Popularity of thermal imaging systems in surveillance technology has drawn a lot of attention from vision community in the past few decades. Increasing population of such systems is generating vast amount of data in the form of recorded videos; with help of video summarization a compact but informative representation of video sequence may be provided. Since for surveillance purpose timing information of events is important, chronology of events is also maintained in compact representation. Generally, IR (infra-red) signatures of targets are more prominent than background and clutter; this contrast is commonly used as a clue for change detection. We have also decided contrast-based clue for detecting representative segments with motion but in place of processing video sequence in \(X-Y\) plane, we have chosen \(X-T\) plane. Spatio-temporal regularity [1] is utilized for labelling representative segments with motion.

2 Related Work

The goal of this section is to review and classify the state-of-the-art video synopsis generation methods and identify new trends. Our aim is to extract information from unscripted and unstructured data obtained from recorder of surveillance system. Ding [2] categorized video synopsis techniques in the following three levels:

  • Feature-Based Extraction: In such approaches low level features like number of foreground pixels and distance between histograms are used to identify frames with higher information content.

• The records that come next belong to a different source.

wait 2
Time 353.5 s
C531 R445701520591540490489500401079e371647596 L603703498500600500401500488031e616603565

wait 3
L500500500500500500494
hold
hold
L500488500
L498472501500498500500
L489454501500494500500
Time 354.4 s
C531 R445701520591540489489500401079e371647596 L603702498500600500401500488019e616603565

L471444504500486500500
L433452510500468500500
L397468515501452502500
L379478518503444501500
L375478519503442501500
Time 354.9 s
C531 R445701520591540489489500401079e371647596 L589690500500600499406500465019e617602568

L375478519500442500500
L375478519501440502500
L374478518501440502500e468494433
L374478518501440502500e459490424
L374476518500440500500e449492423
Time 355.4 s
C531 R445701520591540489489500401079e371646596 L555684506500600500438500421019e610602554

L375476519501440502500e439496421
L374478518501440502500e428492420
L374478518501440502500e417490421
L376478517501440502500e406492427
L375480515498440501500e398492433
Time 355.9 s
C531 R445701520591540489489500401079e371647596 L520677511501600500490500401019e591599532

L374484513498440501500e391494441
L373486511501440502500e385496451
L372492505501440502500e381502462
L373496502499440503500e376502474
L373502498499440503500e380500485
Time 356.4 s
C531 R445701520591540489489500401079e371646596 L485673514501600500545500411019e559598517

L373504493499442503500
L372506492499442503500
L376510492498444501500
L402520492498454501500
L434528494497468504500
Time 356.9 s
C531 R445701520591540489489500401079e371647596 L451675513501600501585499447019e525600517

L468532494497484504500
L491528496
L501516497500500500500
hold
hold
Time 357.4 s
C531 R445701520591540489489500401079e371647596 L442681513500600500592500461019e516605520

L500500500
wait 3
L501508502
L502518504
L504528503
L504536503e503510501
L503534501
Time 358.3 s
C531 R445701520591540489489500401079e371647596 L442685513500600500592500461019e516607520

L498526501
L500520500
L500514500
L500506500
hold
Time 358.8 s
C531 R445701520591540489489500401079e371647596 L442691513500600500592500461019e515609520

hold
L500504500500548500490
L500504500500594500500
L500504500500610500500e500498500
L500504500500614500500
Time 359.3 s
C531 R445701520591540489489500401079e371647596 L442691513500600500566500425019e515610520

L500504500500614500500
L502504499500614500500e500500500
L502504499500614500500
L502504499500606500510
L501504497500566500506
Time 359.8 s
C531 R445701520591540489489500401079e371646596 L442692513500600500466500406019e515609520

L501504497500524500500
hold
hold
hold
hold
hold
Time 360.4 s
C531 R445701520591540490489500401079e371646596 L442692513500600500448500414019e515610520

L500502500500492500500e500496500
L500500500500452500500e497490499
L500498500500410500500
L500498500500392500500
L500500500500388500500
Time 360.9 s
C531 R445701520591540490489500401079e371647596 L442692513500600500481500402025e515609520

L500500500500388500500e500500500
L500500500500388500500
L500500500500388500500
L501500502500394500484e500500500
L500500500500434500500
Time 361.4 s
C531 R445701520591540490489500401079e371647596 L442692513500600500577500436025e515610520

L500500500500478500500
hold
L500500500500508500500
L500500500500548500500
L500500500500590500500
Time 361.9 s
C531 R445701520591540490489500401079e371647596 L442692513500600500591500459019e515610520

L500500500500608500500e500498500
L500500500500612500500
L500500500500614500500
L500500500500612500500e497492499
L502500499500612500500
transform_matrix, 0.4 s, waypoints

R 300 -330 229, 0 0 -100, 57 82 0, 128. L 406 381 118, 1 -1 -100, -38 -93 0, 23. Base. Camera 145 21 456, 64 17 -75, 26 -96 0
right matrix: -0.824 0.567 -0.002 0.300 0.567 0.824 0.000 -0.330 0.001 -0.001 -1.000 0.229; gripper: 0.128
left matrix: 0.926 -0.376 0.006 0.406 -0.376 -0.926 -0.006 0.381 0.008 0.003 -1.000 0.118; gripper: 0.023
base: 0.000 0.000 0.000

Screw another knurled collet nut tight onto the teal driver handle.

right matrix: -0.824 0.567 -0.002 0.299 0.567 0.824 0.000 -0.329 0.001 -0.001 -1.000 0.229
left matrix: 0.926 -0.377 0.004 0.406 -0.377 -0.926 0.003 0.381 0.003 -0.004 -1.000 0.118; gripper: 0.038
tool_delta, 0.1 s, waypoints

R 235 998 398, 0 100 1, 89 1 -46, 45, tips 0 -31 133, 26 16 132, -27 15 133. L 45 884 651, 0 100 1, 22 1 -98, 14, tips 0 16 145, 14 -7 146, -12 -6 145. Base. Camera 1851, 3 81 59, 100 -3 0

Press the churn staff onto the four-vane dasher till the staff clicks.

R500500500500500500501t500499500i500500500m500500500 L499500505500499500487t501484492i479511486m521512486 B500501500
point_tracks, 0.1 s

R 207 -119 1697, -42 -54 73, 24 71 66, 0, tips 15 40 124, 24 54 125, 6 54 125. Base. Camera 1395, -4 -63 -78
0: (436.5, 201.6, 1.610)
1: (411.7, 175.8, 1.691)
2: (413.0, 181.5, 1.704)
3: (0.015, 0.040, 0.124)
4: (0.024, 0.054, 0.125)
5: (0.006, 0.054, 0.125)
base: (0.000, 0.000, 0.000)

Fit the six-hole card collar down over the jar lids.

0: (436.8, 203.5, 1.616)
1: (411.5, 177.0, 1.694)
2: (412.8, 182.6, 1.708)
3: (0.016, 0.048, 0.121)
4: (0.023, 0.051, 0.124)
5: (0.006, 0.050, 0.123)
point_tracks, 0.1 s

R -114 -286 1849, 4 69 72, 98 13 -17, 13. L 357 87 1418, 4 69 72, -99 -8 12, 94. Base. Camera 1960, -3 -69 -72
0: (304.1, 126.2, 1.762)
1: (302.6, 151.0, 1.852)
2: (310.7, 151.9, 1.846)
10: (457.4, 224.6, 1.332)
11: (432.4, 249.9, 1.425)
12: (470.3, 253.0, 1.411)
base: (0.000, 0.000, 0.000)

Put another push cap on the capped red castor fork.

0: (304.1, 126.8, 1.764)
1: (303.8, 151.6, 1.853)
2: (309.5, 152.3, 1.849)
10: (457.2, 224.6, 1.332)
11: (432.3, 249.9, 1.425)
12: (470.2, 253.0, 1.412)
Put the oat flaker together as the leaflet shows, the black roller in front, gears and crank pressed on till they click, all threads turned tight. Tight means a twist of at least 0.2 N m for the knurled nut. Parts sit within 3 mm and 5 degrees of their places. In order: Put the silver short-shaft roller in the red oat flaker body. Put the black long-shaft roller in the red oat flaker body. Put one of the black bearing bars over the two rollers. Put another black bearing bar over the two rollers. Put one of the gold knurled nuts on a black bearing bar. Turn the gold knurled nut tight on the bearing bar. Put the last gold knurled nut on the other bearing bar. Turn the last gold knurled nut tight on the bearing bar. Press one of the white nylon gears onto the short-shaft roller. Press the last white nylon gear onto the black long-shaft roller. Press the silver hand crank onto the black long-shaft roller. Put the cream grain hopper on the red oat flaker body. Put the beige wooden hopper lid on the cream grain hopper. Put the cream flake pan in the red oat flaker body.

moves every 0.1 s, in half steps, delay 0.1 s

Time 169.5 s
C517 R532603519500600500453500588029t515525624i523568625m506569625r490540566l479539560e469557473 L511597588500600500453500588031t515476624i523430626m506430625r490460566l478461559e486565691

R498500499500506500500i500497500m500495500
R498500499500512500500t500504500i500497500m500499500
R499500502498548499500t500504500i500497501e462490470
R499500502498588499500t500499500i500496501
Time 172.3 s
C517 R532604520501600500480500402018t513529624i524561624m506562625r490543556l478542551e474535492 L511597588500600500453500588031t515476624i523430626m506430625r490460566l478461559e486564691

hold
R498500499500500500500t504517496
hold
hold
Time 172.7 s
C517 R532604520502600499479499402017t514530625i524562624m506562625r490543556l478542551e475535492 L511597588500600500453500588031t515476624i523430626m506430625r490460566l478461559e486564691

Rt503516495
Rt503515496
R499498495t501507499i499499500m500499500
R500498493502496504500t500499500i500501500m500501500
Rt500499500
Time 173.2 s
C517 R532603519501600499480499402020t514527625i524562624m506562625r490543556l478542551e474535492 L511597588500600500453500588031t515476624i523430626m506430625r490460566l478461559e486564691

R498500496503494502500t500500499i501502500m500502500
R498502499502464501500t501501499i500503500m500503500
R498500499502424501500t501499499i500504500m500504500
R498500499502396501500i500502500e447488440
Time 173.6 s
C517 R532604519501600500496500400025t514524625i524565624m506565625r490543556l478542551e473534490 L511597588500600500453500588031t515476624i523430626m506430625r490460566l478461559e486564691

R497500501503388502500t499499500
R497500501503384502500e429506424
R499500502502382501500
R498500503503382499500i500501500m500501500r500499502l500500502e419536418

  • Object-Based Extraction: In such approaches objects of interest like vehicle, pedestrian are used for labelling frames with higher information content.

  • Event-Based Extraction: In such approaches events like entrance of a vehicle, pedestrian in field of view are used for setting pointers with high semantic level. Such approaches are more application specific.

Li et al. [3] presented an optical flow based approach for surveillance video summarization. It is a motion analysis-based video skimming scheme in which play-back speed depends upon motion behaviour.

Ji et al. [4] presented an approach based on motion detection and trajectory extraction. Video is segmented based on the moving objects detection and trajectories are extracted from each moving object. Then, only key frames along with the trajectories are selected to represent the video summarization.

Cullen et al. [5] presented an approach to detect boats, cars and people at coastal area. For this, the region of interest is decided and validated. It is taken as input for video condensation algorithm to remove inactive time space.

Rav-Acha et al. [6] presented a method for dynamic video synopsis in which several activities were compressed into a shorter time, where the density of activities were much higher. For better summarization of video event, chronology is not maintained as several events are merged in few frames.

Petrovic et al. [7] presented an approach for adaptive video fast forward. A likelihood function based upon content of video is formulated and playback speed is modelled accordingly.

Hoferlin et al. [8] presented an information based adaptive fast forward approach in which the playback speed depends on the density of temporal information in the video. The temporal information between two frames is computed by the divergence between the absolute frame difference and noise distribution.

Porikli [9] presented multiple camera surveillance and tracking system based on object based summarization approach. For this, only the video sequence for each object is stored in place of storing video for each camera. Then, object is tracked by background subtraction and mean shift analysis.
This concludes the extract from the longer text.